Гарсон сделал полупоклон.

— В таком случае, извините, — сказал он, преисполненный самодовольства, — мне нужно работать. Вытирать витрину вообще-то не моя обязанность, — добавил он со вздохом, — но хозяин попросил меня, и я не смог ему отказать…

Гарсон снова принялся натирать стекло, а ребята направились к дому.

Они шли молча, опустив, головы, и даже не замечали докучливых прохожих. Дети думали о слепом: кто он? Как он живёт? Кем приходится ему старуха?

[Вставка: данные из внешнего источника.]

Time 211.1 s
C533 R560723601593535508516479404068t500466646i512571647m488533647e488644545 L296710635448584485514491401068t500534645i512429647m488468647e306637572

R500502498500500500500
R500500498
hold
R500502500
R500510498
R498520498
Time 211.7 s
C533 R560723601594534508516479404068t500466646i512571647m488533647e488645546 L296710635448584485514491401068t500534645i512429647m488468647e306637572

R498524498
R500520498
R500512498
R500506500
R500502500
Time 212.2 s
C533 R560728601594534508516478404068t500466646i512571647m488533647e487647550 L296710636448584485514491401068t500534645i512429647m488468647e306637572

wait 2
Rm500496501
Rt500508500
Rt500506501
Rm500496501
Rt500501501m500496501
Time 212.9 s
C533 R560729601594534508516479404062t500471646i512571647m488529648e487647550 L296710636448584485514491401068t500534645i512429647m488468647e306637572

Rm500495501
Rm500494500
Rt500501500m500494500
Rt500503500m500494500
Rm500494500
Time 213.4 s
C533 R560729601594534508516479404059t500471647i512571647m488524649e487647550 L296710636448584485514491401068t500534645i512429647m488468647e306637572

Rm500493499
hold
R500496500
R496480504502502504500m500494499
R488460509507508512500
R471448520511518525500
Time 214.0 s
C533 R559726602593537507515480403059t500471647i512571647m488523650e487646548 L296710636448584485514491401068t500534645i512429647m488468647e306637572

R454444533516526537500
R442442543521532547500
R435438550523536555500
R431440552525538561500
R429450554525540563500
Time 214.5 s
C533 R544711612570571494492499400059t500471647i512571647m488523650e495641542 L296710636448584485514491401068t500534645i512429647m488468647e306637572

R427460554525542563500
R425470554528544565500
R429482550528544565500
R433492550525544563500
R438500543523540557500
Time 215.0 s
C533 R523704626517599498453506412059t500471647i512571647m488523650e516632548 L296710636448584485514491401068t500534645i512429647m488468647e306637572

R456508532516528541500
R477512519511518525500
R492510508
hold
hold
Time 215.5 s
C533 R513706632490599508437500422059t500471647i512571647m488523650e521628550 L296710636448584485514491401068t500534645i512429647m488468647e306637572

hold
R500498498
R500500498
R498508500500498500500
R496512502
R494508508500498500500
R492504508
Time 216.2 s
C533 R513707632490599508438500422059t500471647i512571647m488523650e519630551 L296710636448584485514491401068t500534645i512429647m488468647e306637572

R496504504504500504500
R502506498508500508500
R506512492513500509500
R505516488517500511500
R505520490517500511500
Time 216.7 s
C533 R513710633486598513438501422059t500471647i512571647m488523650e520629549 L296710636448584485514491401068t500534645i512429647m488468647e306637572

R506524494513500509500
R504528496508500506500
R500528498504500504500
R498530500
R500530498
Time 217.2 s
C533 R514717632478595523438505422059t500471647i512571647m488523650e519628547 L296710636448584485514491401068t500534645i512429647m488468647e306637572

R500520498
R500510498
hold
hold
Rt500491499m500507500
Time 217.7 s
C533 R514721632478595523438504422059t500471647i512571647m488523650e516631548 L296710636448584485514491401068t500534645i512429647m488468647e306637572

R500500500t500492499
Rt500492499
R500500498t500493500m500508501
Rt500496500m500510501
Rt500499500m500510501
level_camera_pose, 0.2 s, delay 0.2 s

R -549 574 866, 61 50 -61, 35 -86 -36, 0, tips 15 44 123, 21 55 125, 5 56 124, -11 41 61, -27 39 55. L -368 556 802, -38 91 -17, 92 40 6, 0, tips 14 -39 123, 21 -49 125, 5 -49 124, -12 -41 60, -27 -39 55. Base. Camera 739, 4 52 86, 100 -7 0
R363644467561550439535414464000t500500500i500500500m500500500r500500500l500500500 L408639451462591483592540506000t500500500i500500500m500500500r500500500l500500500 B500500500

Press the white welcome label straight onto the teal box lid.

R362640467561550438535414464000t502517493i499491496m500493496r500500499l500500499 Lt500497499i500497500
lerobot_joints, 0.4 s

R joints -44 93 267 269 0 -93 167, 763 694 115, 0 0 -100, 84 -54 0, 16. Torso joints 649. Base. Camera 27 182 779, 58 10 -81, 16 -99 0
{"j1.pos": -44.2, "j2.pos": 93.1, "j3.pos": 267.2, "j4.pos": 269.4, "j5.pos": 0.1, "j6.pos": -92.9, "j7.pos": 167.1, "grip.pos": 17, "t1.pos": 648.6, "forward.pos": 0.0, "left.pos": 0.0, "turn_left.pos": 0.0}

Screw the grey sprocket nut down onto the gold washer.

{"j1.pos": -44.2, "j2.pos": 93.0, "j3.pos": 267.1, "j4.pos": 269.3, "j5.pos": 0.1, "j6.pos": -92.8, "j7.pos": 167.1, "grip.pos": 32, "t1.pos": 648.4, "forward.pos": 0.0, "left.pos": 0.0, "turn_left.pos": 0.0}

Малыши задавали себе эти вопросы на всём протяжении пути, а путь был длинным — от центра Рима до Сан Лоренцо, рабочего квартала, где они жили.

ГЛАВА II

О чём мечтает слепой

Слепой поднялся на две ступеньки, дверь-захлопнулась за его спиной, и он очутился дома, если можно назвать домом деревянную лачугу, примостившуюся под аркой старого римского акведука на окраине города.

Едва мальчик переступил порог, старуха заорала на него:

— Ну, чего же ты ждёшь, давай деньги!

Слепой достал из кармана горсть мелких монет и хотел протянуть хозяйке, но она сама с жадностью выхватила их у него из рук.

Тогда мальчик ощупью подошёл к своей постели, сел и принялся ждать. На скрипучем, расшатанном столе старуха подсчитывала мелочь; как только звяканье монет прекратилось, на мальчика посыпались упрёки:

— Опять ты почти ничего не принёс?!. Разве это деньги?!. Но тебе всё равно, ведь это мне приходится ломать голову над тем, как тебя прокормить… Неблагодарный! Знал бы ты, как тяжело ухаживать за убогим!.. Не был бы таким упрямым!.. Разве трудно разжалобить прохожих?! Кто откажет тебе в подаянии?! Достаточно лишь попросить плачущим голосом: «Будьте милостивы, подайте бедному слепому, который никогда не видел света…» Что тебе стоит? Только так и можно принести в дом какие-то деньги…

Мальчик промолчал. О чём угодно могла просить его старуха, лишь не об этом. Он не стал бы взывать к милосердию прохожих, даже если бы она избила его палкой, как в тот раз, когда решила, что слепой утаил от неё деньги, хотя потом старуха нашла монеты в подкладке плаща, — они провалились туда из рваного кармана.

Нет, он ни за что не станет просить прохожих. И без того невыносимо слушать, как некоторые из них, бросая в чашку монету, восклицают: «Бедняжка, такой маленький, а сколько ему приходится страдать! Ах, как мне жаль его!..»

Старуха, перестав ворчать, подошла к плите и принялась готовить ужин. Слепой сидел неподвижно и даже не старался угадать по запаху, что она варит.

Он думал и, как всегда, о самых необыкновенных вещах. Мальчик пытался вспомнить, сколько времени его не называли по имени, но с тех пор прошло много лет, и ему никак не удавалось вспомнить… Ах, да, это было в тот вечер, когда он принёс хозяйке денег вдвое больше обычного. Как правило, ему бросали пять лир, от силы десять, а тогда один синьор, разумеется, по ошибке, а может быть, это был просто сумасшедший, положил ему бумажку в пятьсот лир. Так или иначе, но в тот день дома был праздник и, что самое удивительное, старуха назвала его по имени и даже сказала ему несколько ласковых слов, но это случилось всего один раз.